Um tratamento mais eficaz para doenças pulmonares vai ser incluído este ano no SUS.

Um teste simples que mede a saúde dos pulmões detectou que tinha alguma coisa bem errada com a dona Áurea.

"Desde os 15 anos eu fumava e aí comecei a sentir né um pouco de cansaço", conta Áurea Cury, funcionária pública aposentada.
 

Esse cansaço entre as pessoas que fumaram por muitos anos tem nome: Doença Pulmonar Obstrutiva Crônica ou DPOC. Segundo a pneumologista Helen Coutinho, é uma inflamação que dificulta a respiração e piora com o tempo. Mais conhecida como enfisema pulmonar associado a bronquite crônica.

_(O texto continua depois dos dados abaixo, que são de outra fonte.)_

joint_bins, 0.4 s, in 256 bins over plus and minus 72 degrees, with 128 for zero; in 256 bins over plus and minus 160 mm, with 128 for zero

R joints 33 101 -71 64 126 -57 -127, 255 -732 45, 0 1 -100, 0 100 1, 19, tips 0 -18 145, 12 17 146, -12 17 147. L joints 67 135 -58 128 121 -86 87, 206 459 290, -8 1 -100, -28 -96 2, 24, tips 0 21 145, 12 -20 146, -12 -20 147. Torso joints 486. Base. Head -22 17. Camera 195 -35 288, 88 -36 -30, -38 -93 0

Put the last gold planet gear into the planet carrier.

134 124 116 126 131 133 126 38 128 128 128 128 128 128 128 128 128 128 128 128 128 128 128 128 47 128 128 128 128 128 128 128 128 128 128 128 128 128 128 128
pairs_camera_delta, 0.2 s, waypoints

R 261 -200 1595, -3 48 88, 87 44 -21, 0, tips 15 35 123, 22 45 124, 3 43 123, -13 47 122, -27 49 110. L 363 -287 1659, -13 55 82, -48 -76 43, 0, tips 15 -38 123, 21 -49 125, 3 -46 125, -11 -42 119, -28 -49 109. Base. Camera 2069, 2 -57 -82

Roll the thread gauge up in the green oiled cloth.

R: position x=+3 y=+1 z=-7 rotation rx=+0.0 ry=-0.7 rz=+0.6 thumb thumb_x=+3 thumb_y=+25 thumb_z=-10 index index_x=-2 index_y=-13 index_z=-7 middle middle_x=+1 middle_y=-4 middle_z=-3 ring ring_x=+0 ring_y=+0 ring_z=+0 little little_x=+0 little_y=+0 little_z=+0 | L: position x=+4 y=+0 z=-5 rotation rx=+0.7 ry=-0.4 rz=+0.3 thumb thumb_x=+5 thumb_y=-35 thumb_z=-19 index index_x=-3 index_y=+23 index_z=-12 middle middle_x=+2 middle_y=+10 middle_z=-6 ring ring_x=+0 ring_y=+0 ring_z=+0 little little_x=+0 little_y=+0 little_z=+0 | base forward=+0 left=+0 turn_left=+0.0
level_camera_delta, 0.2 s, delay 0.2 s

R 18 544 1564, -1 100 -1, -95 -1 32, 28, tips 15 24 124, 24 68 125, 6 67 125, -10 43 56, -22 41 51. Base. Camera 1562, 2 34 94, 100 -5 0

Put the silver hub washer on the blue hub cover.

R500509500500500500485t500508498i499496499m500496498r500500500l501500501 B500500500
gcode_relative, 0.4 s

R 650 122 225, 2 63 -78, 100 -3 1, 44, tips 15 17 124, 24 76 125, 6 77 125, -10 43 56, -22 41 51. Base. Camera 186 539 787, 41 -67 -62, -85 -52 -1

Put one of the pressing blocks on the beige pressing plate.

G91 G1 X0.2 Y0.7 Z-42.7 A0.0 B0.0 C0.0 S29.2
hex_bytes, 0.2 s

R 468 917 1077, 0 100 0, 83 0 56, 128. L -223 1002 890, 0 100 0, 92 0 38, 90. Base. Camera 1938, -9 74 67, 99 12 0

"É uma doença muito subdiagnosticada. No Brasil a gente tem mais de 70% dos pacientes são portadores, convivem com a DPOC e não tem diagnóstico. Então esse paciente já vem com o pior prognóstico, a gente vai iniciar uma terapia com a doença que já evoluiu".
 

O Ministério da Saúde publicou novas regras de atendimento para tentar diminuir os casos graves, internações e mortes. Em 2024, o SUS fez quase 22 milhões de atendimentos por Doença Pulmonar Obstrutiva Crônica, oito vezes mais que em 2015, início da série histórica.

A ideia é que com as novas diretrizes mais testes sejam realizados e mais pacientes sejam precocemente diagnosticados. Desse jeito o tratamento também pode começar antes que a doença se agrave e comprometa ainda mais a função do pulmão.

O protocolo também prevê o uso e a distribuição gratuita de um novo tipo de bombinha, que combina 3 medicamentos - como explica o médico da Sociedade Brasileira de Pneumologia e Tisiologia, Roberto Stirbulov.

"Hoje o que há de mais moderno para o tratamento da DPOC. É o que a gente chama de tripla terapia e o SUS incorporou a tripla terapia no mesmo dispositivo".
 

O secretário de atenção especial do Ministério da Saúde, Mozart Salles, diz que é mais fácil de usar - e, por isso, mais eficaz.

"Consegue controlar a doença porque consegue impedir o seu progresso de maneira demasiada. Então a gente tá muito otimista de que esse novo protocolo vai gerar uma adesão expressiva".
 

O tratamento é para vida toda e para dar certo, é claro, precisa parar de fumar.

"Meu pai teve e enfisema pulmonar, morreu de enfisema pulmonar. Ele não conseguiu parar. Mas eu graças a deus consegui parar", diz Dona Áurea.